Should You Invest In SpaceX IPO, Elon Musk, Bitcoin or AI?
TL;DR
Jordy Visser argues that while SpaceX offers a compelling mix of current hyperscaler revenue and orbital data center optionality, the smarter investment play lies in scarce physical commodities like silver and copper, which represent the true bottlenecks to AI infrastructure expansion that spreadsheets and narrative-driven investors are currently ignoring.
🚀 SpaceX IPO: Two Businesses in One 3 insights
Dual structure: revenue today, optionality tomorrow
SpaceX functions as two distinct entities: a current revenue generator through Starlink and Colossus hyperscaler operations, plus a speculative call option on orbital data centers and rapid rocket reusability.
Fourth-largest hyperscaler in 45 days
Colossus positioned SpaceX as the fourth-largest hyperscaler within 45 days through vertical integration and rapid deployment (122 days vs. years), securing major deals with Anthropic and Google.
The valuation debate: spreadsheets vs. belief
Valuation debates pit spreadsheet-driven analysts citing 25x overvaluation metrics against believers in Elon's track record of 25,000% Tesla returns and unmatched vertical integration mastery.
🛰️ Orbital Infrastructure & The 'Algorithm' 3 insights
$5B orbital centers vs $25B terrestrial
Orbital data centers could cost $5 billion versus $25 billion for terrestrial facilities by eliminating cooling needs and leveraging constant solar energy while bypassing land scarcity and regulatory bottlenecks.

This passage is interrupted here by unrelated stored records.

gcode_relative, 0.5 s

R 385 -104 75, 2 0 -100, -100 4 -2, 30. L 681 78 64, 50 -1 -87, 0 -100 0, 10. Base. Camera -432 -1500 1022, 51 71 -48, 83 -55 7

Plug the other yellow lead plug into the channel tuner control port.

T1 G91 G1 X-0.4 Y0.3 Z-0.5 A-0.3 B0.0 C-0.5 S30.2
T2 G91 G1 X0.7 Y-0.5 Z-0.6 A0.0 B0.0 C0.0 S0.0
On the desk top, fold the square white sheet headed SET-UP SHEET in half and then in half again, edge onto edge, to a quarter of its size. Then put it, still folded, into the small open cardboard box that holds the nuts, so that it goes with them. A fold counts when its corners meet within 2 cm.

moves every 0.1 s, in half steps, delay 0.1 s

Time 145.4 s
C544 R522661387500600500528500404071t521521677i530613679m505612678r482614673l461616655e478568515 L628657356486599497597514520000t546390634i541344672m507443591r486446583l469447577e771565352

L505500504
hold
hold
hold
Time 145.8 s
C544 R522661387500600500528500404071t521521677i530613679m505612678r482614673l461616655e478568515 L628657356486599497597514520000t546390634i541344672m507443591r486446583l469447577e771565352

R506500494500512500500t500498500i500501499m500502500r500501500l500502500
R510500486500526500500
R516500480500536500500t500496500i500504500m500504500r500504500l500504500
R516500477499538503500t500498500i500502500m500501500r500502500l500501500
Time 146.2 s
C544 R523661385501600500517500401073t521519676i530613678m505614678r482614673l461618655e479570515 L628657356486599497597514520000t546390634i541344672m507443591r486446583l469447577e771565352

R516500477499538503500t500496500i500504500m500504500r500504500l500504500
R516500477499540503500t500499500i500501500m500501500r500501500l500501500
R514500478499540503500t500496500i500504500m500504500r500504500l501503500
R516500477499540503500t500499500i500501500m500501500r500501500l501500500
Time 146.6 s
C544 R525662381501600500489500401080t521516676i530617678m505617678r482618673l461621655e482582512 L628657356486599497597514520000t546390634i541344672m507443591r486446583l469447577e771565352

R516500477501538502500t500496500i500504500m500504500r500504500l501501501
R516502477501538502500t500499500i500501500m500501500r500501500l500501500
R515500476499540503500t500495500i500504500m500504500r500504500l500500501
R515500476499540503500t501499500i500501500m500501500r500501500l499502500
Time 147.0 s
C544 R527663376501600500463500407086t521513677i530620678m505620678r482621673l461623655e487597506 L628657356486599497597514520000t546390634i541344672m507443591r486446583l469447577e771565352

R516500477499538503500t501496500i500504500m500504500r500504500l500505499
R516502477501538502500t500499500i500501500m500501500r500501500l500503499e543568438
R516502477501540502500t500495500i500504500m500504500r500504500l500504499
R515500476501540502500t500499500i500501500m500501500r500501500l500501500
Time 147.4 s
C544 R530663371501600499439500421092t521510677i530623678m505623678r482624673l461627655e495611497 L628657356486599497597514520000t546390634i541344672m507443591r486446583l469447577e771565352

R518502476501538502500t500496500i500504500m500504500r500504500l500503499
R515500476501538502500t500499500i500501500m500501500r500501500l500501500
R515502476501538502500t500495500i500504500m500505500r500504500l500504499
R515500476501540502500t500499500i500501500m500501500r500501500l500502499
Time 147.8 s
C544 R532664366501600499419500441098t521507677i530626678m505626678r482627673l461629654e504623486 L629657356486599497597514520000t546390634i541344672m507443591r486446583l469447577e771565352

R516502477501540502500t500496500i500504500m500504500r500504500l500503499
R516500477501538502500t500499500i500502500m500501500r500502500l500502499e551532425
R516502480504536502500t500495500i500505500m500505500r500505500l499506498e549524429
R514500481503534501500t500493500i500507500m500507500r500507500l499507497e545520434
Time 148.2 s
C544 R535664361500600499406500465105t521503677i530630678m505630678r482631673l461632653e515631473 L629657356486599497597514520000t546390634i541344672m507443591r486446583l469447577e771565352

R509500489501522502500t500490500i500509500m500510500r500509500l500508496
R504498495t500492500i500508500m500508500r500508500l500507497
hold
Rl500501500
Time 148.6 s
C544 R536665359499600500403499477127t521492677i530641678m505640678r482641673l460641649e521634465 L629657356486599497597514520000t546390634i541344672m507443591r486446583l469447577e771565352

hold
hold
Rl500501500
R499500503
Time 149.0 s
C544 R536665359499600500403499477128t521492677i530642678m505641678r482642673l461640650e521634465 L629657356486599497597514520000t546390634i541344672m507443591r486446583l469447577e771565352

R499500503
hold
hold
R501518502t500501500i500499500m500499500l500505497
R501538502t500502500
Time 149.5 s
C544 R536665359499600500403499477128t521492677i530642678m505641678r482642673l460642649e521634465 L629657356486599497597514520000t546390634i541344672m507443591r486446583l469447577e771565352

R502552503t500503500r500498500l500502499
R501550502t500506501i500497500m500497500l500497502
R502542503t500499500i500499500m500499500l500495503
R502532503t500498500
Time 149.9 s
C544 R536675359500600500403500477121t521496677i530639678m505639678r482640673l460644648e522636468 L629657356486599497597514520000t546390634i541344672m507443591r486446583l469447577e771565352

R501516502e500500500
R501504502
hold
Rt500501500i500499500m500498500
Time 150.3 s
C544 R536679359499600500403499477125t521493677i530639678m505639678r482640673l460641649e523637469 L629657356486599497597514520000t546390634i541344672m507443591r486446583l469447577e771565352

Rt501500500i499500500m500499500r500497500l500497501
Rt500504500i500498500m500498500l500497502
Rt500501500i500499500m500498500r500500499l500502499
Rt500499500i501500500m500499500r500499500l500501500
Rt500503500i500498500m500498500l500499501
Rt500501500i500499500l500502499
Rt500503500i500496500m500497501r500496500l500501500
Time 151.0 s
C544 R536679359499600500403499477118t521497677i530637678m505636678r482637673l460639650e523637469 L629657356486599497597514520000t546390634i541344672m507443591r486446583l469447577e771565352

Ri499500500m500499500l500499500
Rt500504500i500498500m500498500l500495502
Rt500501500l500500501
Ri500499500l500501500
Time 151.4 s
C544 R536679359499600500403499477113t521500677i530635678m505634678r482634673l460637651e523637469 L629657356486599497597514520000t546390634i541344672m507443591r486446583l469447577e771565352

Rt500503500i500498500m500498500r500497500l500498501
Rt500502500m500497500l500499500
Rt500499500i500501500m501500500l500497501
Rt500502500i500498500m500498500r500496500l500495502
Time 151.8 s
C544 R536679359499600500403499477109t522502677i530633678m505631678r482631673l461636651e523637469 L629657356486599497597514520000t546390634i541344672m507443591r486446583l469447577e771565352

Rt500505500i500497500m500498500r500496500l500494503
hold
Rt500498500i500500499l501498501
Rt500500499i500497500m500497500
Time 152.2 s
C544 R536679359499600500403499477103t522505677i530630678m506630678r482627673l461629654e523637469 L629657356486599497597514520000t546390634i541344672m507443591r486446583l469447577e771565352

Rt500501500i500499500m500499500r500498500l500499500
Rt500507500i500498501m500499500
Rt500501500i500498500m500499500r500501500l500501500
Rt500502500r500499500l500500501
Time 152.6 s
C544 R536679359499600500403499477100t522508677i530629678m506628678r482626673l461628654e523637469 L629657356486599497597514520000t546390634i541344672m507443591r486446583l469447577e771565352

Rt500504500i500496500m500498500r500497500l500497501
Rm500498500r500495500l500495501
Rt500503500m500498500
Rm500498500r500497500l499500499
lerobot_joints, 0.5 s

Applying the 'algorithm' to hardware
Elon's methodology focuses on subtracting complexity via the 'idiot index' and identifying bottlenecks where physical products pile up, then eliminating them systematically rather than adding layers.
Rocket monopoly creates hardware moat
SpaceX's monopoly on rocket launches and satellite deployment creates a hardware moat that software-centric competitors like Google and Amazon cannot easily replicate for orbital infrastructure.
⚡ The Real AI Bottlenecks: Physical Commodities 3 insights
Commodities over narratives
AI model commoditization and corporate adoption delays create headwinds for pure-play AI investments while physical infrastructure constraints represent the real scarcity and investment opportunity.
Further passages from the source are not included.